Even if the bill remains mostly unchanged once it reaches Kotek’s desk, Lay said there are still some areas of concern. While the bill does give the state department of agriculture the ability to more aggressively regulate polluters, Lay said it could perpetuate “industry capture,” the idea that regulators get too close to the industry they monitor and act in its interest rather than the public’s.

The governor’s office argued that the bill addresses this by more clearly assigning responsibilities to specific state agencies. If the public was unhappy with the direction of the rules or how the state was enforcing them, the rulemaking process and advisory committees would handle feedback.
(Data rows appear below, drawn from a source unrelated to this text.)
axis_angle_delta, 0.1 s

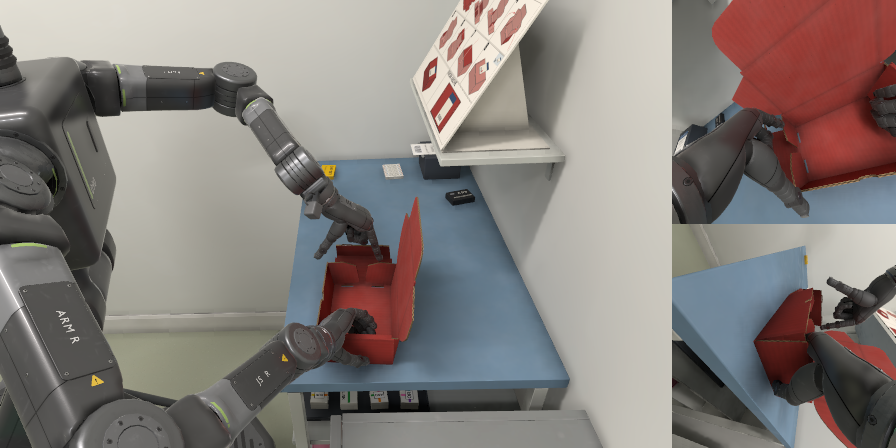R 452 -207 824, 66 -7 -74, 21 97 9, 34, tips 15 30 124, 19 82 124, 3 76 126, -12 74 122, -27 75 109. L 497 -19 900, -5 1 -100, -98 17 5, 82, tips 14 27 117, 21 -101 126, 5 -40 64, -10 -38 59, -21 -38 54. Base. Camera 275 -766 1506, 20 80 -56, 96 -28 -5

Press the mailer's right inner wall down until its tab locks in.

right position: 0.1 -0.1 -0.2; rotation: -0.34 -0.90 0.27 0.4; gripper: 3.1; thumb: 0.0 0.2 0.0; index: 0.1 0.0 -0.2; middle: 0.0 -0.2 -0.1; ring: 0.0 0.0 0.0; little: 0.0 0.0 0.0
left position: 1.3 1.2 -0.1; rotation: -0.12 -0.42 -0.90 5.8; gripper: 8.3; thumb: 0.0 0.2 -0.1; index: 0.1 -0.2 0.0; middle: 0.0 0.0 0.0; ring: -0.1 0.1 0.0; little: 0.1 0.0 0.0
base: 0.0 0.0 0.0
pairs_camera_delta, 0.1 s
“Senate Bill 1154 will make the state more accountable to local communities – in this administration and in future administrations,” said Anca Matica, a spokeswoman for the governor’s office.

None of Kotek’s ambitions can come to fruition without approval from the Legislature first. After the public hearing in April, the bill was sent to the Rules Committee, where bills can sometimes languish. That committee has yet to schedule a date to discuss the legislation further.